The two communities, Catholic and Protestant, operated in different ways, Dunlop said.
“There is in a Catholic community a degree of cohesiveness which does not exist in the Protestant community. The Unionist community is influenced by a kind of Presbyterianism that is inclined to split.” The difficulty on the Unionist side, he said, was trying to keep the constituency together. For the other side, “In Ed Moloney’s book [A Secret History of the IRA], the way they had to manage their internal problems was quite difficult, also ruthless, quite risky.
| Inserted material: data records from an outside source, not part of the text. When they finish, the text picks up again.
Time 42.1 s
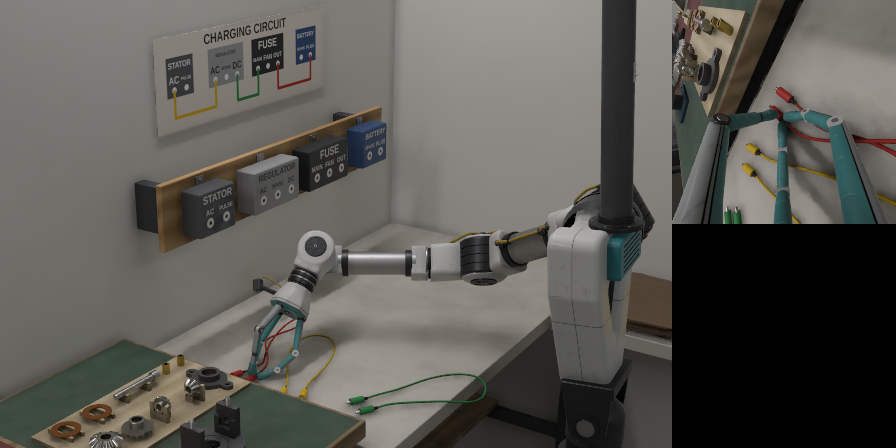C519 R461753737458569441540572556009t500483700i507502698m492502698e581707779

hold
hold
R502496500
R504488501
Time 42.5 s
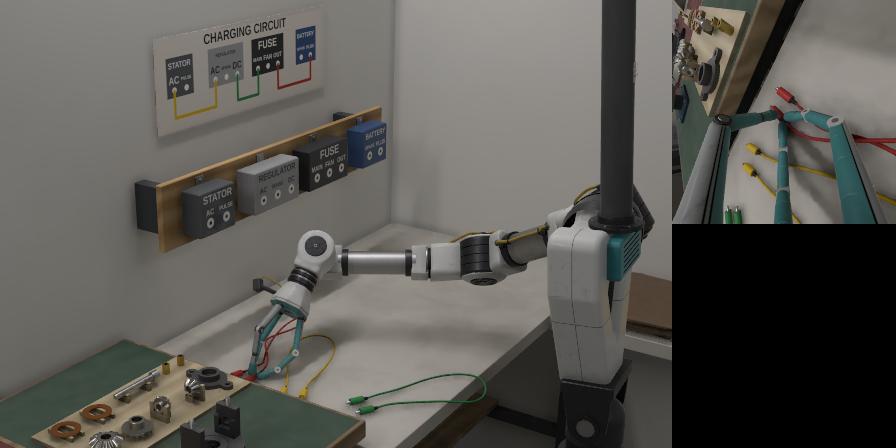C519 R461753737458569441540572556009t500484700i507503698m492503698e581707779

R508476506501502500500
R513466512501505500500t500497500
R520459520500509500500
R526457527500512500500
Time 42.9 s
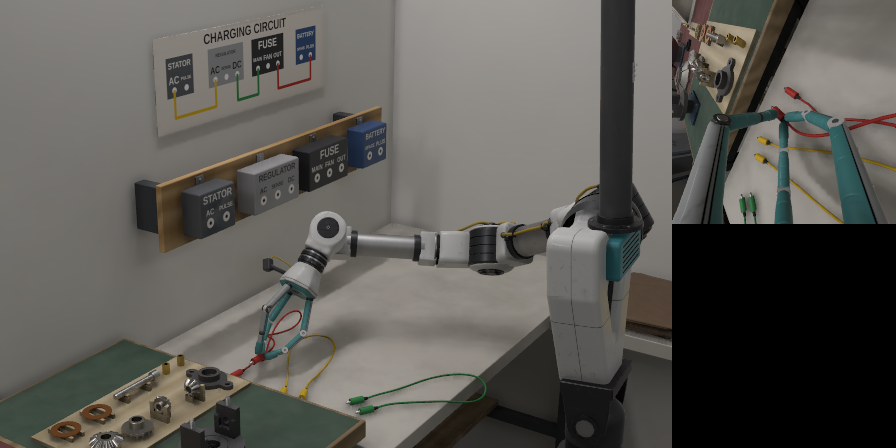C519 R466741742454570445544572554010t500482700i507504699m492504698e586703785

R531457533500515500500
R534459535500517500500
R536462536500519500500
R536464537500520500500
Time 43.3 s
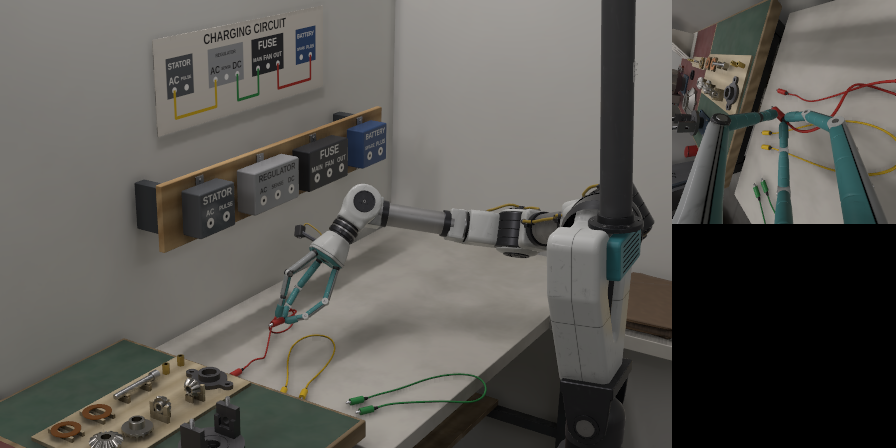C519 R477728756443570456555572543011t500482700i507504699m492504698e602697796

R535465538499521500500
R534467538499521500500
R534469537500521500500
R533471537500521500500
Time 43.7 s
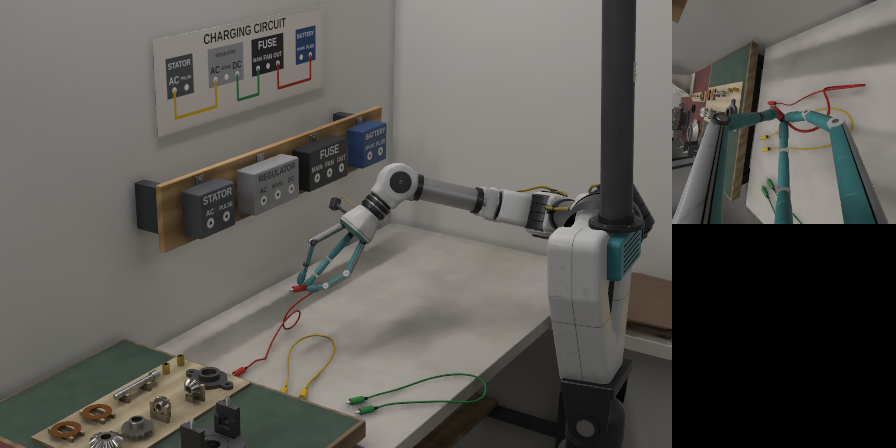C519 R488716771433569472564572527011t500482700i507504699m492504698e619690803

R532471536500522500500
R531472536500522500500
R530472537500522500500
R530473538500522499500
Clearly not everybody was happy so you get a dissident crowd, but who were not powerful enough to stop it.”
The Americans came in for praise. “We were very fortunate [Bill] Clinton was president, good State Department advisers were evenhanded, Clinton’s speeches here were absolutely perfect, he got the nuances right, which meant he’d taken the trouble to understand it. [U.S. Special Envoy] George Mitchell had the patience of Job. I don’t know how he stood it year after year.”
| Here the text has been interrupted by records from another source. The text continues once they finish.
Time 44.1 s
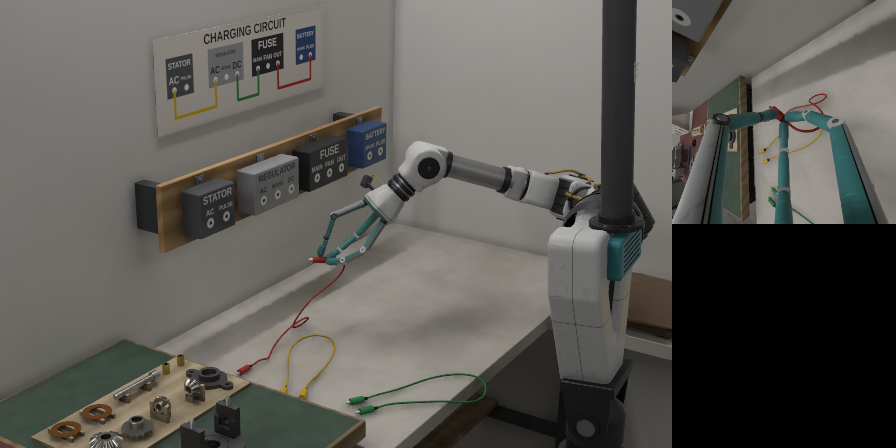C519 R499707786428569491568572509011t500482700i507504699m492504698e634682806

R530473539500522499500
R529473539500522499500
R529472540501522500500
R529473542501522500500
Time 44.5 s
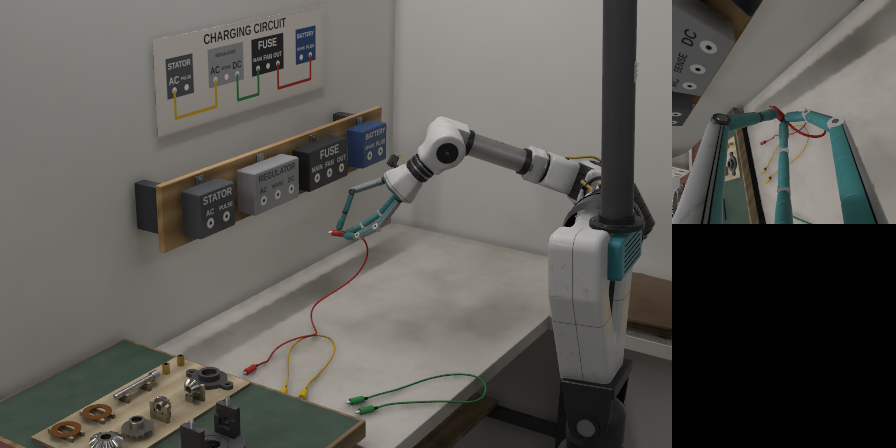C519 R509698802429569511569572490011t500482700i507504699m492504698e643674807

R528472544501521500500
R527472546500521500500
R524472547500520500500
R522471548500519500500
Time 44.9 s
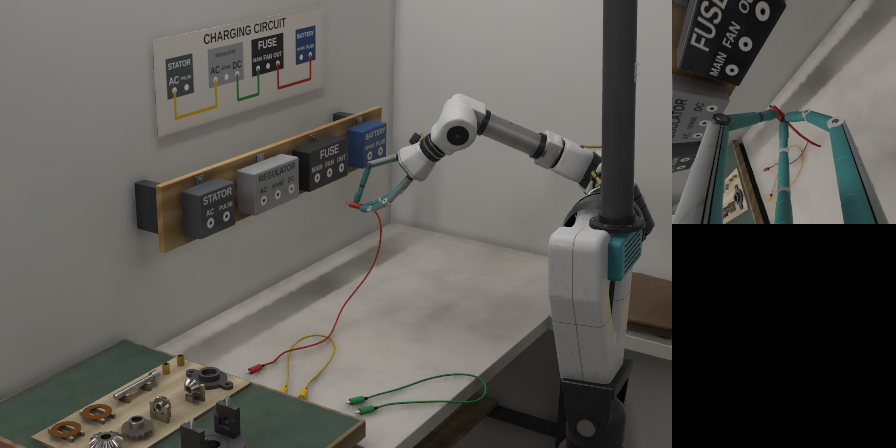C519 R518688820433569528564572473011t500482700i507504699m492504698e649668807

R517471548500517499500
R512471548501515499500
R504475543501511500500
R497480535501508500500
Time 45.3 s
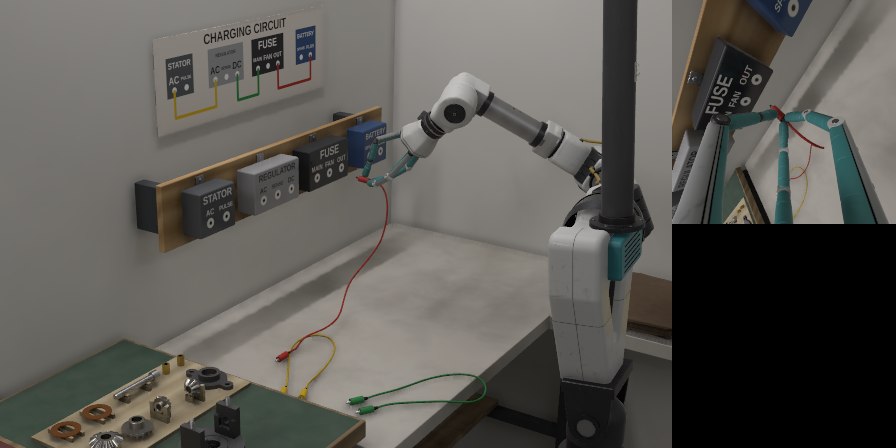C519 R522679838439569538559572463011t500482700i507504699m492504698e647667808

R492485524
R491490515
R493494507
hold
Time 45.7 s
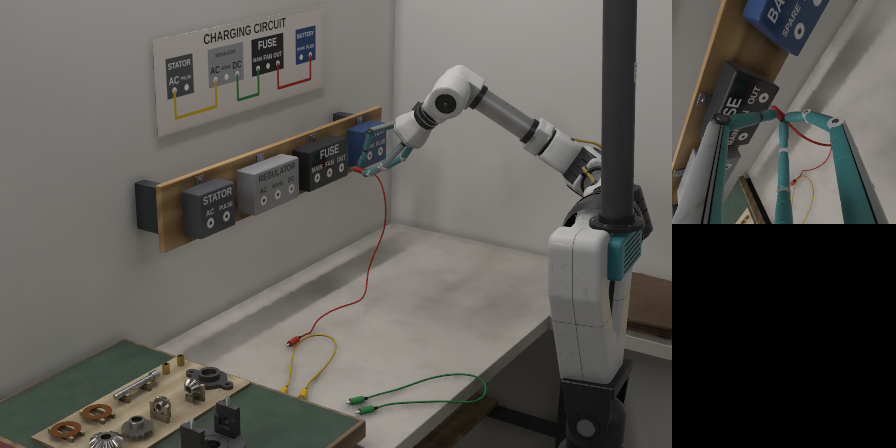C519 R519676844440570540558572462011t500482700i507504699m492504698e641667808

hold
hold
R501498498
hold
Finally, Dunlop said, British Prime Minister Tony Blair told Northern Ireland, “The train is leaving, and either you’re on board or you’re not on board. But you have to understand, it’s going.” The booming voice of Northern Ireland’s most easily recognized and consistently anti-settlement political figure, cofounder of the Democratic Unionist Party, the Rev. Ian Paisley, finally stepped in to assist the peace. Paisley (ennobled by Queen Elizabeth II as Baron Bannside) supported decommissioning. “Nobody quite knew why,” Dunlop said. “Someone said to me, ‘You know, John, he became a Christian.’ He said, ‘Seriously, it was a kind of spiritual insight he got.’ ”
Dunlop added, “Give this to Paisley, when he said he’d do something, he did it with some style.” The Ulster paramilitaries surrendered their arms.
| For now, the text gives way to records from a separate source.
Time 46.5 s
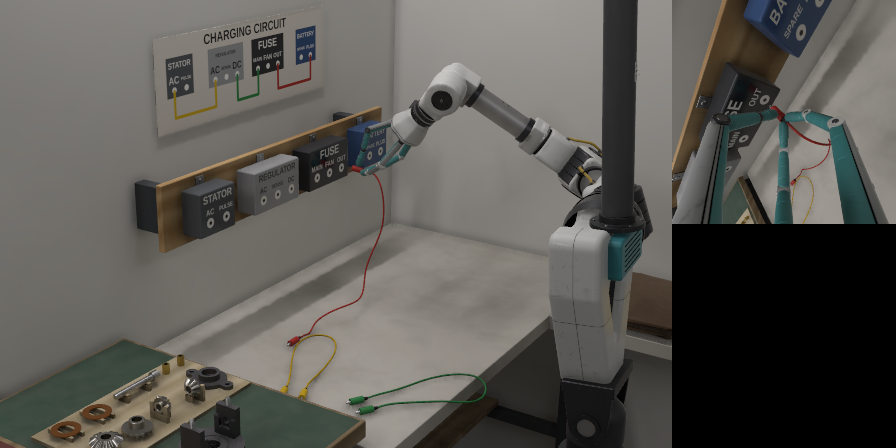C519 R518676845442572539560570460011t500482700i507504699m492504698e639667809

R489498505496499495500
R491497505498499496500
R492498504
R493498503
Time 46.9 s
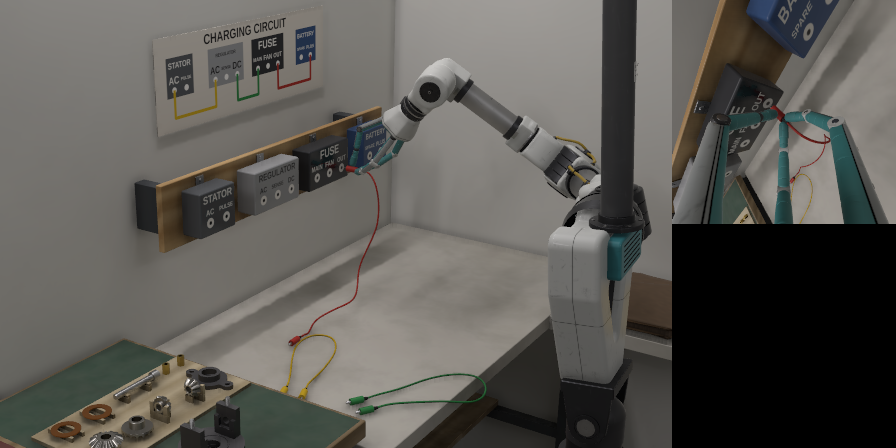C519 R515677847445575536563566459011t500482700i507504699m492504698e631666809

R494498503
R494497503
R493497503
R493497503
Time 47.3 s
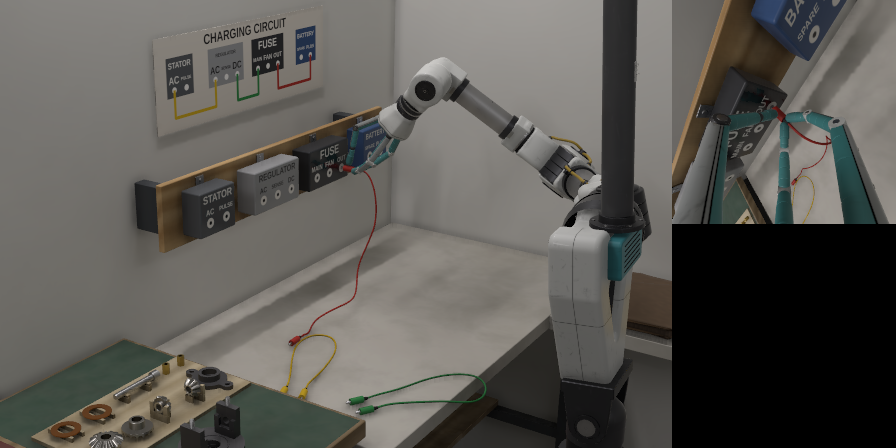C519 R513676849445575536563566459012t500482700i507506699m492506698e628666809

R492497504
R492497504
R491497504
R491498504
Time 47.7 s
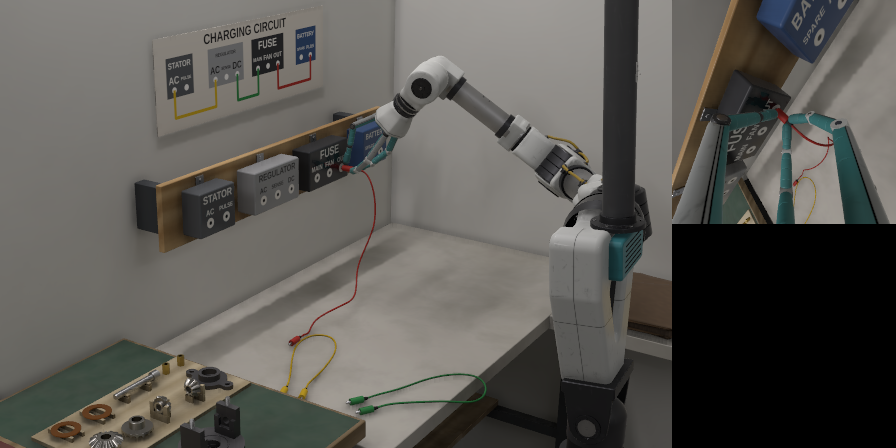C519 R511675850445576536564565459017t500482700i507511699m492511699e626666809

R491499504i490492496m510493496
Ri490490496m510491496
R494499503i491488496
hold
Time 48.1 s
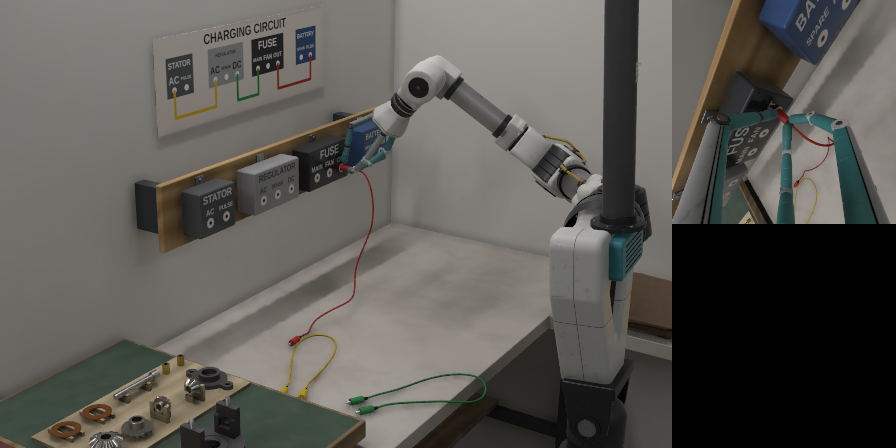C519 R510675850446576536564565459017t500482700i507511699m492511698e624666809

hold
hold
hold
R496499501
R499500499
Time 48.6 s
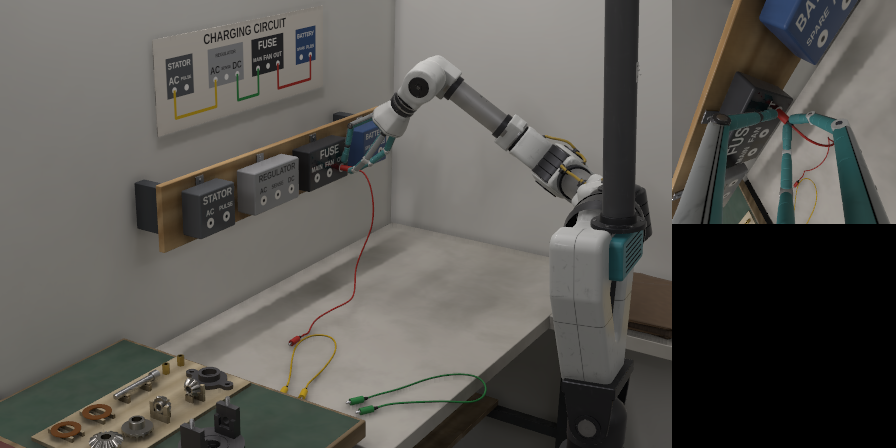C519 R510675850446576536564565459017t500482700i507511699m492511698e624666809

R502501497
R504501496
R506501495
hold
Reynolds, a monk at Belfast’s Clonard Monastery for the past 28 years, said the settlement will continue to work because “it is based on the three essential political relationships: Britain-Ireland, Northern Ireland-Republican Ireland, and the internal politics in the north.”
The monk became involved in 1983 in an unexpected way. Irish sisters of the Family of Adoration established a convent in Belfast in 1980. The Family of Adoration, founded by a group of women in Paris in 1848 after the city’s archbishop was killed, came together in the conviction, Reynolds said, “that it is really on our knees before God we receive the gift of peace.” His involvement with the Family of Adoration led Reynolds into the broader work of the churches: creating a space for peace.
Reynolds continued, “They used to say, ‘There’ll always be fighting here.’ I used to say, ‘But God doesn’t want us to be fighting. If we work at what God wants, we’ll achieve it. And we’ve done it. We have it for export.’ ”
And the flags that still fly? Will they inevitably rot?
Reynolds said, “More than likely. Or be taken down and folded away. But I think we first have to bring people into an awareness of what we are creating, and what we can yet create.”
Meanwhile, the tourists happily flock to bustling, peaceful Belfast. Most are blissfully unaware of the significance of the elegant, towering lady, the “Beacon of Hope,” at Lanyon Place, in Belfast’s “Thanksgiving Square.”
Yet there she is as she stretches her arms up and out toward the future Reynolds and others foresee.